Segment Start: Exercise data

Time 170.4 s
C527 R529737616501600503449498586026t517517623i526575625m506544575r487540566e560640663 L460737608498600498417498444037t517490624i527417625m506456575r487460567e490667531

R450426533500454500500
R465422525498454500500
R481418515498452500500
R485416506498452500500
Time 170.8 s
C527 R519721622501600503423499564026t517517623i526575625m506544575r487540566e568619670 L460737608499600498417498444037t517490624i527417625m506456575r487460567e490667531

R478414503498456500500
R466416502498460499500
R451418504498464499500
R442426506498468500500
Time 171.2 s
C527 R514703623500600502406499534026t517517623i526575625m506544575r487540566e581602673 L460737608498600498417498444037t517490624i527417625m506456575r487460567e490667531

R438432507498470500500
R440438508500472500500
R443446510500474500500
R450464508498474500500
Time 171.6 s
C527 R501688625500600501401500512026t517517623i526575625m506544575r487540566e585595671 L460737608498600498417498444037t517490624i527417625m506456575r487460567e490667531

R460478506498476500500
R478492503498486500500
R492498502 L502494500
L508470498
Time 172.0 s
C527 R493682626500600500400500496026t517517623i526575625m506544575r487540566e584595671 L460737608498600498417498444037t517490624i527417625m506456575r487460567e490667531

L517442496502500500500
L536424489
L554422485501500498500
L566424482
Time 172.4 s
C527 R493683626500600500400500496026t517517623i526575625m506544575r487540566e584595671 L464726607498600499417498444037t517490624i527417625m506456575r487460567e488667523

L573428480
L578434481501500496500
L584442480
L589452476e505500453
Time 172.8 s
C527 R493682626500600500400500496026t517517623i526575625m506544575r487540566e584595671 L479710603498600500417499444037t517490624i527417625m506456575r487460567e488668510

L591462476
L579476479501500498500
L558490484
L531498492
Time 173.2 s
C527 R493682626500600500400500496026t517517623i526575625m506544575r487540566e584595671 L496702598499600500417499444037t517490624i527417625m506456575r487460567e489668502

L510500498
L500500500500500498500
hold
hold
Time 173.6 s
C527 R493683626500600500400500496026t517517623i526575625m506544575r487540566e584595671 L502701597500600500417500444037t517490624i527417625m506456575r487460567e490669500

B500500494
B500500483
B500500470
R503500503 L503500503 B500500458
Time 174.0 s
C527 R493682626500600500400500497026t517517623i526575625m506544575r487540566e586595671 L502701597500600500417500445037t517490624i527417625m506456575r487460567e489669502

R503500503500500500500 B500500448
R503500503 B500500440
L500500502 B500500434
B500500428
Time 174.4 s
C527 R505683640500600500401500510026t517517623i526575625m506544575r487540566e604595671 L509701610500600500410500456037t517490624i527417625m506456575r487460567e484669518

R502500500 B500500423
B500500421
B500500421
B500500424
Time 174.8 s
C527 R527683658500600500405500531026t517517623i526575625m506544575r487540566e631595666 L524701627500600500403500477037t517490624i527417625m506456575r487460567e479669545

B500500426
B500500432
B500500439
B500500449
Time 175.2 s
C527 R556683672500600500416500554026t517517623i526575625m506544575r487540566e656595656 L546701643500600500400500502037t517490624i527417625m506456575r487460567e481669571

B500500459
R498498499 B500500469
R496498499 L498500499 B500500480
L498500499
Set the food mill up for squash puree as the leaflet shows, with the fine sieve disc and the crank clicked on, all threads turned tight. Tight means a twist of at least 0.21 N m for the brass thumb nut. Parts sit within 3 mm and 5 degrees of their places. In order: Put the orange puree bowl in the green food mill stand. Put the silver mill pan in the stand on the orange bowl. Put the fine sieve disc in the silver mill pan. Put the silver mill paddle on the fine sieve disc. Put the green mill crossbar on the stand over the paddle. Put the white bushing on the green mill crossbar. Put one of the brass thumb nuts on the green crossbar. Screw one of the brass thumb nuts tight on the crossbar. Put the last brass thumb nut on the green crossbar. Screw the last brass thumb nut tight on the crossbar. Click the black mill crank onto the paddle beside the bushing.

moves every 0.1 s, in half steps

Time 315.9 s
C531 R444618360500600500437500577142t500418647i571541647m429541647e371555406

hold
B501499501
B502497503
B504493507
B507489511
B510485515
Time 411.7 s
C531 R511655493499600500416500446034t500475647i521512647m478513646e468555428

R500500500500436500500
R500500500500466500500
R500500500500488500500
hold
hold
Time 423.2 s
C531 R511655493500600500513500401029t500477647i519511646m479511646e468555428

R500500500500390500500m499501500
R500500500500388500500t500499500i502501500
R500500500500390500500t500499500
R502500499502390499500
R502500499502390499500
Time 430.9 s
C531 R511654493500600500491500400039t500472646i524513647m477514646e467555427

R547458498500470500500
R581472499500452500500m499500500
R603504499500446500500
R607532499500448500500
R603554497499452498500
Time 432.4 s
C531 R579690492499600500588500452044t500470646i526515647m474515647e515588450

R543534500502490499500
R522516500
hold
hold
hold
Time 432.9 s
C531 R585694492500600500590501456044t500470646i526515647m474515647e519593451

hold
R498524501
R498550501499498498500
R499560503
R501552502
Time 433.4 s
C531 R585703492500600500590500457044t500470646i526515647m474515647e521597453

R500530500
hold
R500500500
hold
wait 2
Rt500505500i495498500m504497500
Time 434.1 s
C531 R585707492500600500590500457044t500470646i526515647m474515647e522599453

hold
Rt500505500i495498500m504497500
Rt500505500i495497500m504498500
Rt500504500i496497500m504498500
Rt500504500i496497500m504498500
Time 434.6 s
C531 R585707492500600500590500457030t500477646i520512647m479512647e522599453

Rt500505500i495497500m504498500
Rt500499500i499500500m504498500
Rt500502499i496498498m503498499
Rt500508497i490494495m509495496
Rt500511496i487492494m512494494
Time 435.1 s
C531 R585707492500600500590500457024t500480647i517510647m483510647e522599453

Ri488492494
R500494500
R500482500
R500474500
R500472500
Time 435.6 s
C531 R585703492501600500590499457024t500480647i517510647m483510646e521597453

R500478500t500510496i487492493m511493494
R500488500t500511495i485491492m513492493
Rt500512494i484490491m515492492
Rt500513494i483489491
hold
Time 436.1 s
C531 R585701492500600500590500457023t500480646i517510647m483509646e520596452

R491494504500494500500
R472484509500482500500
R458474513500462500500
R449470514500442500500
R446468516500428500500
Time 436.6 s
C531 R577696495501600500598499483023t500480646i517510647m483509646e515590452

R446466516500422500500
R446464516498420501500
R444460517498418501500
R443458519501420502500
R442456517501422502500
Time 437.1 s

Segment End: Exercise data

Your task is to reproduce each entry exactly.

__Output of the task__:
Time 170.4 s
C527 R529737616501600503449498586026t517517623i526575625m506544575r487540566e560640663 L460737608498600498417498444037t517490624i527417625m506456575r487460567e490667531

R450426533500454500500
R465422525498454500500
R481418515498452500500
R485416506498452500500
Time 170.8 s
C527 R519721622501600503423499564026t517517623i526575625m506544575r487540566e568619670 L460737608499600498417498444037t517490624i527417625m506456575r487460567e490667531

R478414503498456500500
R466416502498460499500
R451418504498464499500
R442426506498468500500
Time 171.2 s
C527 R514703623500600502406499534026t517517623i526575625m506544575r487540566e581602673 L460737608498600498417498444037t517490624i527417625m506456575r487460567e490667531

R438432507498470500500
R440438508500472500500
R443446510500474500500
R450464508498474500500
Time 171.6 s
C527 R501688625500600501401500512026t517517623i526575625m506544575r487540566e585595671 L460737608498600498417498444037t517490624i527417625m506456575r487460567e490667531

R460478506498476500500
R478492503498486500500
R492498502 L502494500
L508470498
Time 172.0 s
C527 R493682626500600500400500496026t517517623i526575625m506544575r487540566e584595671 L460737608498600498417498444037t517490624i527417625m506456575r487460567e490667531

L517442496502500500500
L536424489
L554422485501500498500
L566424482
Time 172.4 s
C527 R493683626500600500400500496026t517517623i526575625m506544575r487540566e584595671 L464726607498600499417498444037t517490624i527417625m506456575r487460567e488667523

L573428480
L578434481501500496500
L584442480
L589452476e505500453
Time 172.8 s
C527 R493682626500600500400500496026t517517623i526575625m506544575r487540566e584595671 L479710603498600500417499444037t517490624i527417625m506456575r487460567e488668510

L591462476
L579476479501500498500
L558490484
L531498492
Time 173.2 s
C527 R493682626500600500400500496026t517517623i526575625m506544575r487540566e584595671 L496702598499600500417499444037t517490624i527417625m506456575r487460567e489668502

L510500498
L500500500500500498500
hold
hold
Time 173.6 s
C527 R493683626500600500400500496026t517517623i526575625m506544575r487540566e584595671 L502701597500600500417500444037t517490624i527417625m506456575r487460567e490669500

B500500494
B500500483
B500500470
R503500503 L503500503 B500500458
Time 174.0 s
C527 R493682626500600500400500497026t517517623i526575625m506544575r487540566e586595671 L502701597500600500417500445037t517490624i527417625m506456575r487460567e489669502

R503500503500500500500 B500500448
R503500503 B500500440
L500500502 B500500434
B500500428
Time 174.4 s
C527 R505683640500600500401500510026t517517623i526575625m506544575r487540566e604595671 L509701610500600500410500456037t517490624i527417625m506456575r487460567e484669518

R502500500 B500500423
B500500421
B500500421
B500500424
Time 174.8 s
C527 R527683658500600500405500531026t517517623i526575625m506544575r487540566e631595666 L524701627500600500403500477037t517490624i527417625m506456575r487460567e479669545

B500500426
B500500432
B500500439
B500500449
Time 175.2 s
C527 R556683672500600500416500554026t517517623i526575625m506544575r487540566e656595656 L546701643500600500400500502037t517490624i527417625m506456575r487460567e481669571

B500500459
R498498499 B500500469
R496498499 L498500499 B500500480
L498500499
Set the food mill up for squash puree as the leaflet shows, with the fine sieve disc and the crank clicked on, all threads turned tight. Tight means a twist of at least 0.21 N m for the brass thumb nut. Parts sit within 3 mm and 5 degrees of their places. In order: Put the orange puree bowl in the green food mill stand. Put the silver mill pan in the stand on the orange bowl. Put the fine sieve disc in the silver mill pan. Put the silver mill paddle on the fine sieve disc. Put the green mill crossbar on the stand over the paddle. Put the white bushing on the green mill crossbar. Put one of the brass thumb nuts on the green crossbar. Screw one of the brass thumb nuts tight on the crossbar. Put the last brass thumb nut on the green crossbar. Screw the last brass thumb nut tight on the crossbar. Click the black mill crank onto the paddle beside the bushing.

moves every 0.1 s, in half steps

Time 315.9 s
C531 R444618360500600500437500577142t500418647i571541647m429541647e371555406

hold
B501499501
B502497503
B504493507
B507489511
B510485515
Time 411.7 s
C531 R511655493499600500416500446034t500475647i521512647m478513646e468555428

R500500500500436500500
R500500500500466500500
R500500500500488500500
hold
hold
Time 423.2 s
C531 R511655493500600500513500401029t500477647i519511646m479511646e468555428

R500500500500390500500m499501500
R500500500500388500500t500499500i502501500
R500500500500390500500t500499500
R502500499502390499500
R502500499502390499500
Time 430.9 s
C531 R511654493500600500491500400039t500472646i524513647m477514646e467555427

R547458498500470500500
R581472499500452500500m499500500
R603504499500446500500
R607532499500448500500
R603554497499452498500
Time 432.4 s
C531 R579690492499600500588500452044t500470646i526515647m474515647e515588450

R543534500502490499500
R522516500
hold
hold
hold
Time 432.9 s
C531 R585694492500600500590501456044t500470646i526515647m474515647e519593451

hold
R498524501
R498550501499498498500
R499560503
R501552502
Time 433.4 s
C531 R585703492500600500590500457044t500470646i526515647m474515647e521597453

R500530500
hold
R500500500
hold
wait 2
Rt500505500i495498500m504497500
Time 434.1 s
C531 R585707492500600500590500457044t500470646i526515647m474515647e522599453

hold
Rt500505500i495498500m504497500
Rt500505500i495497500m504498500
Rt500504500i496497500m504498500
Rt500504500i496497500m504498500
Time 434.6 s
C531 R585707492500600500590500457030t500477646i520512647m479512647e522599453

Rt500505500i495497500m504498500
Rt500499500i499500500m504498500
Rt500502499i496498498m503498499
Rt500508497i490494495m509495496
Rt500511496i487492494m512494494
Time 435.1 s
C531 R585707492500600500590500457024t500480647i517510647m483510647e522599453

Ri488492494
R500494500
R500482500
R500474500
R500472500
Time 435.6 s
C531 R585703492501600500590499457024t500480647i517510647m483510646e521597453

R500478500t500510496i487492493m511493494
R500488500t500511495i485491492m513492493
Rt500512494i484490491m515492492
Rt500513494i483489491
hold
Time 436.1 s
C531 R585701492500600500590500457023t500480646i517510647m483509646e520596452

R491494504500494500500
R472484509500482500500
R458474513500462500500
R449470514500442500500
R446468516500428500500
Time 436.6 s
C531 R577696495501600500598499483023t500480646i517510647m483509646e515590452

R446466516500422500500
R446464516498420501500
R444460517498418501500
R443458519501420502500
R442456517501422502500
Time 437.1 s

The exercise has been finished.